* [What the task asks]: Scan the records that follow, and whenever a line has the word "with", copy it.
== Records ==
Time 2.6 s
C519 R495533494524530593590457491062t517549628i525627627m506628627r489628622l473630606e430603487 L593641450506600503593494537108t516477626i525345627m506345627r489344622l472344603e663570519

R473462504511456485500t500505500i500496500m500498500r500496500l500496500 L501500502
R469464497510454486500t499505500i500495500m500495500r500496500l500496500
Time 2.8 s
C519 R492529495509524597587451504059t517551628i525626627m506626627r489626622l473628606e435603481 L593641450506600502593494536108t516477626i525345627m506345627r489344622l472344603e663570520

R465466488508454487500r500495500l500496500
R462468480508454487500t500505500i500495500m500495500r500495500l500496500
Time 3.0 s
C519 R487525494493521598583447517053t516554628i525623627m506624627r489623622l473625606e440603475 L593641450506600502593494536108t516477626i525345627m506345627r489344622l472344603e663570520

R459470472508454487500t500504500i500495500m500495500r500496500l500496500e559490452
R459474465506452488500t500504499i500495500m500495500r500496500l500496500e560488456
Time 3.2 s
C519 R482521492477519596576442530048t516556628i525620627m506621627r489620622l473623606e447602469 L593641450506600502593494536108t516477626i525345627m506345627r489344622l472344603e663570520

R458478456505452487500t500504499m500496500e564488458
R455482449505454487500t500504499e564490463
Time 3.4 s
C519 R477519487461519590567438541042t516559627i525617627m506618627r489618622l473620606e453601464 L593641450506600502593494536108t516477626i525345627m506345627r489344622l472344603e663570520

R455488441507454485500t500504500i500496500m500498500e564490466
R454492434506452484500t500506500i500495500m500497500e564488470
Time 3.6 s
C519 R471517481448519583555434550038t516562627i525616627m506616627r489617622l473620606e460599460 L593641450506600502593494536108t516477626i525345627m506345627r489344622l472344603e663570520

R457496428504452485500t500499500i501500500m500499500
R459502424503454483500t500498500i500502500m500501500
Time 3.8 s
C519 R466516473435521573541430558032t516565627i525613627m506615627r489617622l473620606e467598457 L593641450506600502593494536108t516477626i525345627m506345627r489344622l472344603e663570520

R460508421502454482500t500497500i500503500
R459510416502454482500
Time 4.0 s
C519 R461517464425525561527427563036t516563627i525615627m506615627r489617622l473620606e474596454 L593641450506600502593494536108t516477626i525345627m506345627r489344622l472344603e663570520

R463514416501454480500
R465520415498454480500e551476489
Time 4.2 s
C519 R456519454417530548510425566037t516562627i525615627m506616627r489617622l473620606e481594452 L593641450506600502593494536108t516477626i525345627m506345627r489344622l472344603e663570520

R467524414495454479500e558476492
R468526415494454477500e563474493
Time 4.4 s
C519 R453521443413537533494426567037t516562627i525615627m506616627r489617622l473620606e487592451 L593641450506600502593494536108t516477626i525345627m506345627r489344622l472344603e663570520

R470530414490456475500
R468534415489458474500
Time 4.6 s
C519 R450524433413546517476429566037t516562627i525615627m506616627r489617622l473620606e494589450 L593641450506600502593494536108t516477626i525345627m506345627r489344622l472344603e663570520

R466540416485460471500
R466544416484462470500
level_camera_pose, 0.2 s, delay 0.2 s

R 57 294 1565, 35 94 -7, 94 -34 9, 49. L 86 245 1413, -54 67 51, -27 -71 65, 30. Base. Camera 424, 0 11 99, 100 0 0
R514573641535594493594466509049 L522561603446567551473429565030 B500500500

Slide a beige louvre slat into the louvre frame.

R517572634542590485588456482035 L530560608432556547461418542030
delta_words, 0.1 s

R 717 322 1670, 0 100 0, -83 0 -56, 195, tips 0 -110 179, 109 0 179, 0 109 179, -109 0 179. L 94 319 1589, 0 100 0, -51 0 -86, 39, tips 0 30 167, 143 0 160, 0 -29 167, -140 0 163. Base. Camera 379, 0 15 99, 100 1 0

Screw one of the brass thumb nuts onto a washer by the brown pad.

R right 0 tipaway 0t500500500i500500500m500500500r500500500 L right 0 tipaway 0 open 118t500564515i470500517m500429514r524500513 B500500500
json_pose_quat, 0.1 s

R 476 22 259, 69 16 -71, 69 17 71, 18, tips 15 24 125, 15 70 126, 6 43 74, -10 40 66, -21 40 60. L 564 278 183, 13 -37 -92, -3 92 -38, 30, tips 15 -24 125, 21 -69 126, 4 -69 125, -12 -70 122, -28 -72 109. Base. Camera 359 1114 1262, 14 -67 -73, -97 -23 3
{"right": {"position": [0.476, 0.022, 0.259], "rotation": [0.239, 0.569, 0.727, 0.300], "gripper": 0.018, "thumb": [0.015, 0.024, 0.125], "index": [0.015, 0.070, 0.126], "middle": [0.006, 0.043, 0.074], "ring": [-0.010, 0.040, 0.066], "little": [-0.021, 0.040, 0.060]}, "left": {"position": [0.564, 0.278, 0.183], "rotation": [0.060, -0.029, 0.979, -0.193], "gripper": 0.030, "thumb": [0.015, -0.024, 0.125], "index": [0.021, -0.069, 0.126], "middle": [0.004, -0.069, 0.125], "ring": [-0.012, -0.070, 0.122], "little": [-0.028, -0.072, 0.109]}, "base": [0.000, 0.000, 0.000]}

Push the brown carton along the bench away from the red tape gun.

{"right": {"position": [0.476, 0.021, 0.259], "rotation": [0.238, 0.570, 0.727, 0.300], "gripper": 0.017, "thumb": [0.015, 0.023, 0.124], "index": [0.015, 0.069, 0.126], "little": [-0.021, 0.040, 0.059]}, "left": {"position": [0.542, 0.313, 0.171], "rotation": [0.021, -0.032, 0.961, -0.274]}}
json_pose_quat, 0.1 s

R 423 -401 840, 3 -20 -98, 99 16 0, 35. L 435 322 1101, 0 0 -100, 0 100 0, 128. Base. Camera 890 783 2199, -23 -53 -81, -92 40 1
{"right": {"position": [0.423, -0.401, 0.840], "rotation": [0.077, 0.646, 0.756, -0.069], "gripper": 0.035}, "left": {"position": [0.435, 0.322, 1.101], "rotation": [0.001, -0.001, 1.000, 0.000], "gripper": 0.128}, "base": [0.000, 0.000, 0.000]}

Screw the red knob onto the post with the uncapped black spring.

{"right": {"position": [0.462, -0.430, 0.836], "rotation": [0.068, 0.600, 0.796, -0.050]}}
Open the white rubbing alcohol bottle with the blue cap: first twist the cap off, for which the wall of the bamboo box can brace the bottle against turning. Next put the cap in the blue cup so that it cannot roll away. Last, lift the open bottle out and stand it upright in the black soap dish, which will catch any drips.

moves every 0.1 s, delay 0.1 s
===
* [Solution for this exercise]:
Screw the red knob onto the post with the uncapped black spring.
Open the white rubbing alcohol bottle with the blue cap: first twist the cap off, for which the wall of the bamboo box can brace the bottle against turning. Next put the cap in the blue cup so that it cannot roll away. Last, lift the open bottle out and stand it upright in the black soap dish, which will catch any drips.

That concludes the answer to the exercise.